Kimberly smiled sheepishly. “It’s just that he’s ...” Del stepped into view in the doorway behind her. “... right here. I’m sorry Ian. I should have buzzed down first, but you don’t always answer.”

“It’s all right,” Wicker said, winking at her. “You can make it up to me later.”

Kimberly arched her eyebrows and shook her head teasingly, then departed, leaving Del alone in the hall.

“So is it okay if I come in?” Del asked.

Wicker leaned back in his chair, stroking his chin with one hand while drumming the fingers of his other on the desk. He stared at Del for an uncomfortable thirty seconds before finally responding.

“You know, if I had wanted to talk to you, I would have answered your calls.”

“Look, I’m sorry.” Del took a tentative step into the office.

“Sorry? For which? Firing me, or everything else?”

“I’m just sorry the way things ended.”

“Yeah. Aren’t we all.”

“No, I really am. I didn’t even mean to do it. It just came out. And then I was too much of a chickenshit to call and apologize.”

“That’s touching. Did you know I got a written warning from the Players Association last summer? Or that I couldn’t get any clients because my name somehow got leaked out of the grand jury testimony and there were rumors I’d lose my license? Or that two of the ones I did have switched away, allegedly for other reasons, but I have my doubts? Or that—”

“I didn’t bring your name up.”

“Sure you didn’t.”

“No. Honest. They asked me about you. I was almost out the door and he suddenly asks about you. He said they found your name in Jesus’ stuff. And he asked something like, didn’t you introduce me to Jesus.”

“And what did you say?”

“What could I say? I was under oath. Obviously they knew it all already. If I’d denied it I could have gotten indicted.”

“There’s always enough room to fudge to avoid selling a guy out. If you want to.”

“Me lying wouldn’t have helped you. It would probably have made it look worse.”

He was right, but that wasn’t a point Wicker was prepared to acknowledge. Not so readily, anyway, after months of picturing Del singing like a lark in the witness box.

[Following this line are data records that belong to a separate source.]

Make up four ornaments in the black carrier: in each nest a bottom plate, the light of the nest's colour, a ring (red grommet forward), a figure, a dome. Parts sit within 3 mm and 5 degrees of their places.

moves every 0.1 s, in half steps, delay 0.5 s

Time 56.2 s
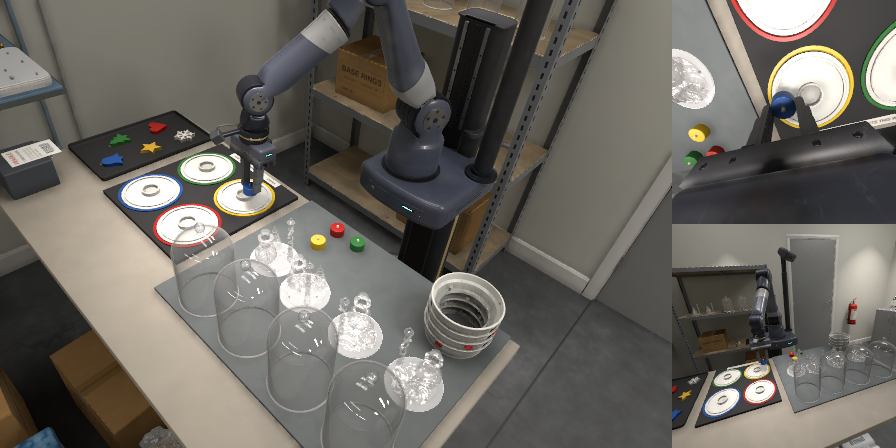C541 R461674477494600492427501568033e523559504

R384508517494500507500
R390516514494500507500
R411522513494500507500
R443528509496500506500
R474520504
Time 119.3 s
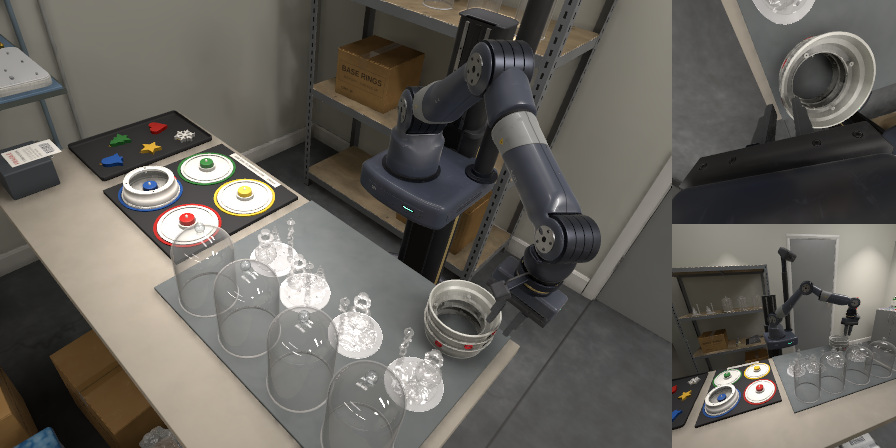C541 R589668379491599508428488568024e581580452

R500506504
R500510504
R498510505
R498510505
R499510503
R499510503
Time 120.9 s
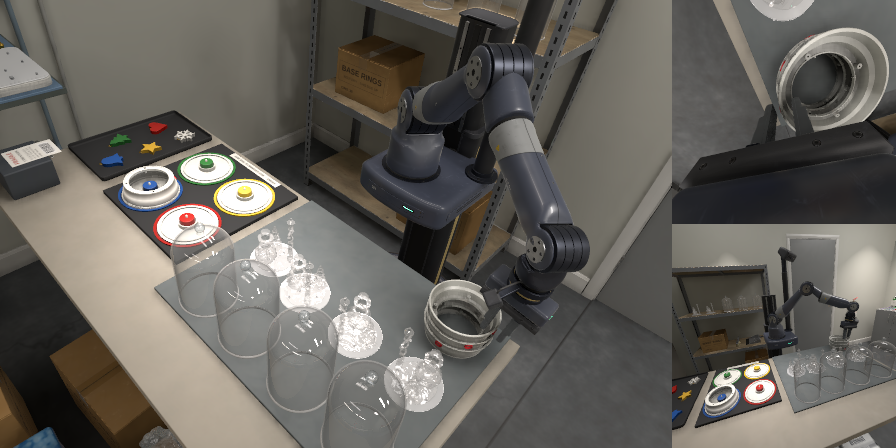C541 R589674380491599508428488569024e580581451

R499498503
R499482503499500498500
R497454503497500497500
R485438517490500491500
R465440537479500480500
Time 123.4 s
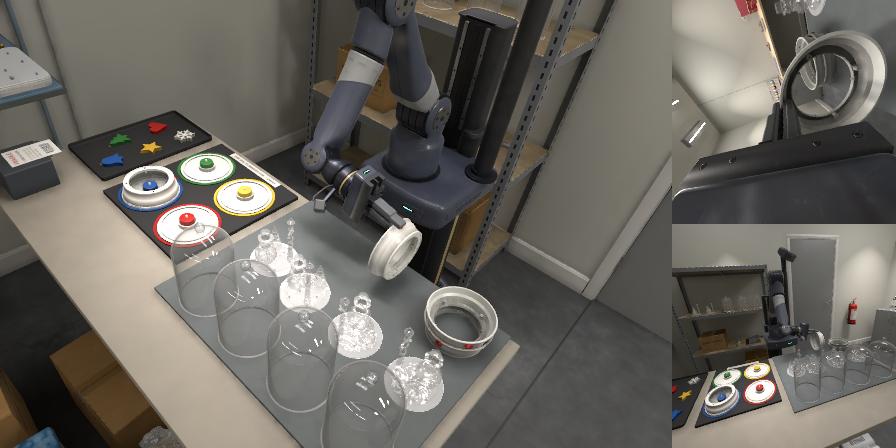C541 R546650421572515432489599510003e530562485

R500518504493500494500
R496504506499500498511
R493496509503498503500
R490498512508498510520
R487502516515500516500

“Jesus is the one who sold you out,” Del said. “And me, really, which, I mean, it’s my fault for being involved in the first place, but, you know, why’d he ask for the money? I gave him a thousand bucks.”

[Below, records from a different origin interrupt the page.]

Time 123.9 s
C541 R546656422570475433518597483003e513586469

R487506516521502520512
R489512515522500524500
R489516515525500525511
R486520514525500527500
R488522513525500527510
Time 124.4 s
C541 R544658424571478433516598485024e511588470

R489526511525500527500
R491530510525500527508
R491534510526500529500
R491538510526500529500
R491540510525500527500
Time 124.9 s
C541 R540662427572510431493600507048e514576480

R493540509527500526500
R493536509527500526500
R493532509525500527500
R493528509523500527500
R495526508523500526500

Wicker winced and held his hand up. “Would you shut the door, at least?” he asked in a low voice. When it was closed he said, “Use some common sense. No one needs to know any of this. God, I hope you didn’t offer that part up.”

“Of course not.”

“Well, don’t assume it’s safe to talk about it here, either. I’m not sure how many of these people I really trust.”

“Sorry.”

Del spun Josh’s chair around so it faced Wicker’s desk. When Wicker didn’t object he sat down in it. “I need your help.”

“That’s a good one,” Wicker replied. “You come to me for help after all this. Lots’a laughs. Sorry, but I’m out of the agenting business.”

“For real?”

“All I had left was your buddy Mendenhall and a couple other guys who will never get past Triple-A. That’s hardly worth the fight.”

“What happened to Bobby Beretta? I read he signed for seven million. You must have got a nice chunk off that.”

“Bobby faxed me three days before the signing deadline to inform me he’d switched over to Jamie Bliss. Then he turned around and signed the deal he and his dad had told me all summer wasn’t enough. Before the draft I told him seven million. They were cool with it, until all of a sudden it came time to negotiate. When they realized the Padres were willing to give seven, suddenly they wanted ten. I told them we wouldn’t get ten, but I could get seven and a major league deal. Not good enough. So they dump me and call Bliss, who winds up getting them seven and a major league deal. And I got shit.”

“Sorry.”

“Oh, it gets better. Once that fell apart, my dad decided it was time to quit bankrolling my expenses. He said I could either go it on my own, which as you know is kind of a losing proposition without at least a few big money clients, or I could park it here and take the bar, then put my ‘expertise in contract law’ to use for him. So, yeah, I’m living the fucking high life, sharing this closet with an intern who smells like his shift just ended at the In-N-Out. So what exactly is it that I can help you with?”

“I got released last month.”

“So I heard.”

“I need a job.”

“Best of luck to you. I wouldn’t get your hopes up there’ll be any kind of bidding war. The last anyone saw of you, you skipped out on your drug test, right? There’s speculation you’ll be suspended for the first fifty games of the season. Who wants to deal with that?”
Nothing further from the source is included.